Multi-Language Workflow Orchestration with Haiku Filtering in LangGraph
Research in a single language misses regional perspectives, non-English academic literature, and cultural variations. But running research workflows across 10 languages is expensive. This pattern shows how to use cheap pre-filtering to cut costs by 60% or more while capturing cross-cultural insights.
The Problem
When researching topics with global relevance:
- Coverage gaps: English-only research misses non-English expertise.
- Cost explosion: Running full research in 10 languages is expensive.
- Synthesis challenges: Combining findings from multiple languages requires structure.
- Relevance uncertainty: Not every language has meaningful content for every topic.
The Solution: Haiku Pre-Filtering with Two-Document Output
The pattern has three phases:
- Haiku relevance filtering: Use a cheap model to determine which languages have meaningful content.
- Parallel research: Run workflows only for relevant languages using
Send(). - Two-document synthesis: Produce both a comparative analysis and an integrated synthesis.
flowchart LR START --> S[select_languages] S --> D[dispatch_relevance] D --> |Send × N| C[check_relevance] C --> F[filter_relevant] F --> R[dispatch_research] R --> |Send × M| L[research_language] L --> A[comparative_analysis] A --> SY[synthesize] SY --> END
Implementation
Pydantic Models for Structured Output
Using with_structured_output() instead of manual JSON parsing ensures reliable LLM responses:
class RelevanceAssessment(BaseModel):
"""Haiku-powered relevance decision for a language."""
has_meaningful_discussion: bool = Field(
description="True if this language likely has valuable unique content"
)
confidence: float = Field(
description="Confidence score: 1.0=certain, 0.5=uncertain",
ge=0.0,
le=1.0,
)
suggested_depth: SearchDepth = Field(
description="Recommended search depth based on expected value"
)State with Reducers for Parallel Writes
LangGraph requires reducers for any state field written by parallel workers:
class MultiLangState(TypedDict):
input: MultiLangInput
# Reducer for parallel relevance checks
relevance_results: Annotated[list[dict], add]
# Reducer for parallel research workers
language_results: Annotated[list[LanguageResult], add]
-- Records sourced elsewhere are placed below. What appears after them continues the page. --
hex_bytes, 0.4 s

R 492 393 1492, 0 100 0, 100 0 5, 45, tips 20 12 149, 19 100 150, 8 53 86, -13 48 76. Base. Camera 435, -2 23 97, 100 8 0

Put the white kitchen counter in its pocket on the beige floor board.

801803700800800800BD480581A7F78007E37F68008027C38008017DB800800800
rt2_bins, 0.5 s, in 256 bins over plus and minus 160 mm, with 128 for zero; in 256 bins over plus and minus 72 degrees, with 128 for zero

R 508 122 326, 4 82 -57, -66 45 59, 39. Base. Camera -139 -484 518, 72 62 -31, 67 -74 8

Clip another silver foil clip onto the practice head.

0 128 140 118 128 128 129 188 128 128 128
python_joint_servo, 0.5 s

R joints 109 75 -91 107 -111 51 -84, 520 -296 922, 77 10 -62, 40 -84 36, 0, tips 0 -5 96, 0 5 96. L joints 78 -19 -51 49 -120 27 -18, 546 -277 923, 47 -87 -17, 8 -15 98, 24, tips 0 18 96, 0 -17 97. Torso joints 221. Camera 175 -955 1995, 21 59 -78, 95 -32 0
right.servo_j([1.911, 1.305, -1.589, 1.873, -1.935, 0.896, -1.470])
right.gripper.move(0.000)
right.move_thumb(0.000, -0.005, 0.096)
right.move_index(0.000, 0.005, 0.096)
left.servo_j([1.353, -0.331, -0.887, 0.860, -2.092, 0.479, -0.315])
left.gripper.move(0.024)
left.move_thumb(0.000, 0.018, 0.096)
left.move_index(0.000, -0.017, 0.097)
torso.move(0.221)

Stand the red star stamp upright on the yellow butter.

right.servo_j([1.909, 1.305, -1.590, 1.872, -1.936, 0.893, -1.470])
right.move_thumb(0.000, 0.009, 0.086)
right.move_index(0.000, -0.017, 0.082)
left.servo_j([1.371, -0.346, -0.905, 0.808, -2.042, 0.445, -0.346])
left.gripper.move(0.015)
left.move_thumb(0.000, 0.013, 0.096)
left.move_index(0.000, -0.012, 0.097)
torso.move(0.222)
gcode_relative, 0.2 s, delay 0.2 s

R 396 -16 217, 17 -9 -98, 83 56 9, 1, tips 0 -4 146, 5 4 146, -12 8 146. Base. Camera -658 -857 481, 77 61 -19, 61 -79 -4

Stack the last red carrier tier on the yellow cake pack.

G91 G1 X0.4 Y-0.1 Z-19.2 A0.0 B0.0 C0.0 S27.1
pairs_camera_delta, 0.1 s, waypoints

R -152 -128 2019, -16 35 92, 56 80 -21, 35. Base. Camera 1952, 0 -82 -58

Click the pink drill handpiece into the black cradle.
# Reducer for error accumulation
errors: Annotated[list[dict], add]Haiku Relevance Filtering
Use a cheap model to filter before expensive operations:
RELEVANCE_CHECK_PROMPT = """<instructions>
Determine if the given language has meaningful unique content for the topic.
Consider:
1. Is this language spoken in regions with expertise on this topic?
2. Are there likely academic/professional discussions in this language?
3. Would this language add unique perspectives not covered in English?
</instructions>
<language>{language_name}</language>
<topic>{topic}</topic>
"""
async def check_language_relevance(state: dict) -> dict[str, Any]:
llm = get_llm("haiku", max_tokens=200)
llm_with_schema = llm.with_structured_output(RelevanceAssessment)
result = await llm_with_schema.ainvoke([{"role": "user", "content": prompt}])
return {
"relevance_results": [{
"language": language,
"relevant": result.has_meaningful_discussion,
"depth": result.suggested_depth.value,
}]
}Parallel Dispatch with Send()
Use LangGraph’s Send() for parallel fan-out instead of manual index iteration:
async def dispatch_relevance_checks(state: MultiLangState) -> list[Send]:
"""Fan-out to parallel relevance checks."""
topic = state["input"]["topic"]
return [
Send("check_language_relevance", {"language": lang, "topic": topic})
for lang in state["target_languages"]
]This is faster and cleaner than looping with an index counter.
Two-Document Output
The pattern produces two complementary documents:
- Comparative analysis (Sonnet 1M): Identifies cross-language patterns, consensus, and differences.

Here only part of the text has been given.